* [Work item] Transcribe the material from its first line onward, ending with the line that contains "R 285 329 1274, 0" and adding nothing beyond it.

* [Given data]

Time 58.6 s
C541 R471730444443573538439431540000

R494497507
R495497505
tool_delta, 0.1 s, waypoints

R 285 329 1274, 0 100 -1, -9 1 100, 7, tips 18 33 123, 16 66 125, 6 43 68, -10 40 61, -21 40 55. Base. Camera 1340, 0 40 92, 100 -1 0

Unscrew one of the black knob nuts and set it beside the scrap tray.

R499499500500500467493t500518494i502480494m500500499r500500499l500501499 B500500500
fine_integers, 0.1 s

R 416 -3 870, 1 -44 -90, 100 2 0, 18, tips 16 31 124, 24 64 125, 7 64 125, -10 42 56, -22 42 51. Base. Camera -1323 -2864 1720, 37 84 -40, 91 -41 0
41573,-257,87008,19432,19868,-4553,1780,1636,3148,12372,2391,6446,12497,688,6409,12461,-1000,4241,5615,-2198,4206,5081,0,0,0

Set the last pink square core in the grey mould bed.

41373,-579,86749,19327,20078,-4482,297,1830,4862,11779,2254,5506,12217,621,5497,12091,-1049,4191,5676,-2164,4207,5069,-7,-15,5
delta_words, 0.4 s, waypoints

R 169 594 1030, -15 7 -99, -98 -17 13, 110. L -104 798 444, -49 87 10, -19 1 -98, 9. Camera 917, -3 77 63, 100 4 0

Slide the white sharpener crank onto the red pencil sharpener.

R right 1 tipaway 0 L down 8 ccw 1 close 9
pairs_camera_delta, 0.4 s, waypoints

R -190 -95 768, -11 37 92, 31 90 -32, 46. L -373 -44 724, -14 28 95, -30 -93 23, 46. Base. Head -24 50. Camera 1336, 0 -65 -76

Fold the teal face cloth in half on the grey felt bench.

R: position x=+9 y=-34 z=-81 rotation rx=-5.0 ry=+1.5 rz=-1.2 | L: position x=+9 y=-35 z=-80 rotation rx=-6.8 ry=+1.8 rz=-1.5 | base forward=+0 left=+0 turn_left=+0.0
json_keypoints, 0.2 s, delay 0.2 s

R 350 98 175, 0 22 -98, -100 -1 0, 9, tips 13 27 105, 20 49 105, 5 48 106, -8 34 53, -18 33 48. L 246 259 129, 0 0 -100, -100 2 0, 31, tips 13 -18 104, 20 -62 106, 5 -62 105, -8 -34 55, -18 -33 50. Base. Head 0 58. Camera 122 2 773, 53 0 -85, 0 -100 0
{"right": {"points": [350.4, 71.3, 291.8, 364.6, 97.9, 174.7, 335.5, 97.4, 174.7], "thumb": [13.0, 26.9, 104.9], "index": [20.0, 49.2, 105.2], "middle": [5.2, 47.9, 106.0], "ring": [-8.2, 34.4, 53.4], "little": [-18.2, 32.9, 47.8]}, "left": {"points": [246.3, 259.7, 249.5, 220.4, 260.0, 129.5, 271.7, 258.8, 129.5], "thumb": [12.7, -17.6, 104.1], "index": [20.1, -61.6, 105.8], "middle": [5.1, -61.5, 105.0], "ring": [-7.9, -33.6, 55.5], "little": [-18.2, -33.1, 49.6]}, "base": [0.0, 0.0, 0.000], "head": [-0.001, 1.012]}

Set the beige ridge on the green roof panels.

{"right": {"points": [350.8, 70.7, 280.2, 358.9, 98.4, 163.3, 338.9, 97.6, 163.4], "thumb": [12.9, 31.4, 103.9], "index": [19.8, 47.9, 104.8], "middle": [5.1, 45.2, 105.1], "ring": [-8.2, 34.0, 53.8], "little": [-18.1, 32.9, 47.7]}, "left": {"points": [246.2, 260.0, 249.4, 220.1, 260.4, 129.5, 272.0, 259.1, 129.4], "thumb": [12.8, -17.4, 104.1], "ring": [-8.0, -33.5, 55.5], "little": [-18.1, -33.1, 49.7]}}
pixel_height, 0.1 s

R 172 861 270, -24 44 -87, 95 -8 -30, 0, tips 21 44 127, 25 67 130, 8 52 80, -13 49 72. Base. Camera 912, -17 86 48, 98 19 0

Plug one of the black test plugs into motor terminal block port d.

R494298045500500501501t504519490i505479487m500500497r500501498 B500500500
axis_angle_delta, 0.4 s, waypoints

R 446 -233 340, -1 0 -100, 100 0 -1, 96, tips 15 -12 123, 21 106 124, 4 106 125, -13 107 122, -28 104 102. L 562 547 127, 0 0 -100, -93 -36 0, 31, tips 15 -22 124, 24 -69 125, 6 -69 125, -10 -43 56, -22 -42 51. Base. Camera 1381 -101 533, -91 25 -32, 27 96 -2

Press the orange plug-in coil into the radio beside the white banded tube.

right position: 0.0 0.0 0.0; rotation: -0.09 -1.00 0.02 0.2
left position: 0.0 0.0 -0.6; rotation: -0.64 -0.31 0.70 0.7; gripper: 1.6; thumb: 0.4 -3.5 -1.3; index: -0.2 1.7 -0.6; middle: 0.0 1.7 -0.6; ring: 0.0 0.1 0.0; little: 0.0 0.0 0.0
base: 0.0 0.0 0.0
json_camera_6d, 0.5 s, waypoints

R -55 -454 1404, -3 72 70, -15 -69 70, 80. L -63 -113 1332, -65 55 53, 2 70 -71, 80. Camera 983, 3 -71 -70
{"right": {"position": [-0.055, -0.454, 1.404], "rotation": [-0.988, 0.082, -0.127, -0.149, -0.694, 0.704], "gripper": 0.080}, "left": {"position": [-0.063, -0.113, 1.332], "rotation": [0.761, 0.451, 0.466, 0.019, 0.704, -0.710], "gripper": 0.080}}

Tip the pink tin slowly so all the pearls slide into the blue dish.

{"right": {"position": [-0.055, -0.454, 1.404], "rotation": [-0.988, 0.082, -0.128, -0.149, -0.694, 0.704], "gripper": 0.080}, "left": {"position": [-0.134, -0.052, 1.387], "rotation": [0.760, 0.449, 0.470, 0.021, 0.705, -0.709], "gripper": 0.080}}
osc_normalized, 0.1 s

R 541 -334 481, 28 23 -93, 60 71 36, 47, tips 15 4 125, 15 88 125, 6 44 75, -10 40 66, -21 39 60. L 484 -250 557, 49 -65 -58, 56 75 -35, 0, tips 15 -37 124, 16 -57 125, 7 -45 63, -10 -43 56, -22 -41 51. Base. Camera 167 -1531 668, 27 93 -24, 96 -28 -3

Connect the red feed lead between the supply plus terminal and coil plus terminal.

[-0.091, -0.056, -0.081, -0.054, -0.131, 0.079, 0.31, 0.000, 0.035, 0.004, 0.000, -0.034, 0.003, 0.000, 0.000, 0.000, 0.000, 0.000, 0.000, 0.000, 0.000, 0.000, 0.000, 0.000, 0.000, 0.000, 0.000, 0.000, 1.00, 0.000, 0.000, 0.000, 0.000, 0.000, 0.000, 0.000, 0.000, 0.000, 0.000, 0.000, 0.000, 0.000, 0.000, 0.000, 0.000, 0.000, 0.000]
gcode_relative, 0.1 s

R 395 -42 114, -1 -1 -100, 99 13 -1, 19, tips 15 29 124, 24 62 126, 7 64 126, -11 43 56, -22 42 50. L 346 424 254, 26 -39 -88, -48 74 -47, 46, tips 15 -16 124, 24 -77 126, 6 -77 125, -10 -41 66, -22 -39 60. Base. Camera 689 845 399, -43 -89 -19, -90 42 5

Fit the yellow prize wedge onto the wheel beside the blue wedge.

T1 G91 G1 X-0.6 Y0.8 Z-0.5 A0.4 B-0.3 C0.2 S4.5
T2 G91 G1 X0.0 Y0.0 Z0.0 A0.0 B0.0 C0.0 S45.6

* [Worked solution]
Time 58.6 s
C541 R471730444443573538439431540000

R494497507
R495497505
tool_delta, 0.1 s, waypoints

R 285 329 1274, 0 100 -1, -9 1 100, 7, tips 18 33 123, 16 66 125, 6 43 68, -10 40 61, -21 40 55. Base. Camera 1340, 0 40 92, 100 -1 0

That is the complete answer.